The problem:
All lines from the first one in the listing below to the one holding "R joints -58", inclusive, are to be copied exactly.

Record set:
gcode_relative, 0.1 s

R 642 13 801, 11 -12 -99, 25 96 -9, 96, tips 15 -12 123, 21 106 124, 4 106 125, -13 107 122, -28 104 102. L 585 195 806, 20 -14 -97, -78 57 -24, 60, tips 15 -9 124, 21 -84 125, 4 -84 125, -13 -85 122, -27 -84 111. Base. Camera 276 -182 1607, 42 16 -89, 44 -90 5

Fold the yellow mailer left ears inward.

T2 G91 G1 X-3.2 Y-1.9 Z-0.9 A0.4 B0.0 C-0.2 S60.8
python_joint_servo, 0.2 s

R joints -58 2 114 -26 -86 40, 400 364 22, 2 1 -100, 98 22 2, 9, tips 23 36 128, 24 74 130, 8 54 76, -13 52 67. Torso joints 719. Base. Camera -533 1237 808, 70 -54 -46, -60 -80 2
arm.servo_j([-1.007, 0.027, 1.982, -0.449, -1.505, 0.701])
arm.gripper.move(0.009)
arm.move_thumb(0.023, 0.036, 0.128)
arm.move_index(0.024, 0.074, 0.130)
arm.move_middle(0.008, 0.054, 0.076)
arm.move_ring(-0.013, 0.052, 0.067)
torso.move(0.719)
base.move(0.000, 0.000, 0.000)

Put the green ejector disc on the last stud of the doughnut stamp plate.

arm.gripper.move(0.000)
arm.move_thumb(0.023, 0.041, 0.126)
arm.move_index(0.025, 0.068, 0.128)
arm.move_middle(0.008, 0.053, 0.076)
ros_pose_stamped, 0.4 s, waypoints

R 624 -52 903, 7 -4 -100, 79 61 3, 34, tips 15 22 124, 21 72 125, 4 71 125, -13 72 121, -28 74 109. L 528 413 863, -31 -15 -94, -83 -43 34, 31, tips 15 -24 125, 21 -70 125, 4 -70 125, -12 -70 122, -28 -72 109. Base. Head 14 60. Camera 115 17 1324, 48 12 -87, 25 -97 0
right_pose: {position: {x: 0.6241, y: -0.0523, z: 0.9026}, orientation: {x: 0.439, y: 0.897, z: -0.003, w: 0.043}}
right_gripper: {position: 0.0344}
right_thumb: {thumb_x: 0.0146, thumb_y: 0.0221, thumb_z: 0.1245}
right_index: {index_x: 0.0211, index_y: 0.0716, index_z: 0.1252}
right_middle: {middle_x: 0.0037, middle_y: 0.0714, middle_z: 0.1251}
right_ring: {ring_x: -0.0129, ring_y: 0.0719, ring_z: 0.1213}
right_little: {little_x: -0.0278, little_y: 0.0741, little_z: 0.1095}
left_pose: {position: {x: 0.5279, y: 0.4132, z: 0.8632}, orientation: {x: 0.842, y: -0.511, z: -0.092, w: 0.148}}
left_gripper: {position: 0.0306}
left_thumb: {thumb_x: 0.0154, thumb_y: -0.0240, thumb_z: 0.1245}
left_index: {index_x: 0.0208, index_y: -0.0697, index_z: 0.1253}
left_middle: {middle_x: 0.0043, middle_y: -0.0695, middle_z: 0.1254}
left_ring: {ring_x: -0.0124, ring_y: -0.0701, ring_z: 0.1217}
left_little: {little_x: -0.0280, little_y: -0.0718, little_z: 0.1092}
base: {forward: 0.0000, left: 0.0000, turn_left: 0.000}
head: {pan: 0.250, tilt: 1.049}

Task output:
gcode_relative, 0.1 s

R 642 13 801, 11 -12 -99, 25 96 -9, 96, tips 15 -12 123, 21 106 124, 4 106 125, -13 107 122, -28 104 102. L 585 195 806, 20 -14 -97, -78 57 -24, 60, tips 15 -9 124, 21 -84 125, 4 -84 125, -13 -85 122, -27 -84 111. Base. Camera 276 -182 1607, 42 16 -89, 44 -90 5

Fold the yellow mailer left ears inward.

T2 G91 G1 X-3.2 Y-1.9 Z-0.9 A0.4 B0.0 C-0.2 S60.8
python_joint_servo, 0.2 s

R joints -58 2 114 -26 -86 40, 400 364 22, 2 1 -100, 98 22 2, 9, tips 23 36 128, 24 74 130, 8 54 76, -13 52 67. Torso joints 719. Base. Camera -533 1237 808, 70 -54 -46, -60 -80 2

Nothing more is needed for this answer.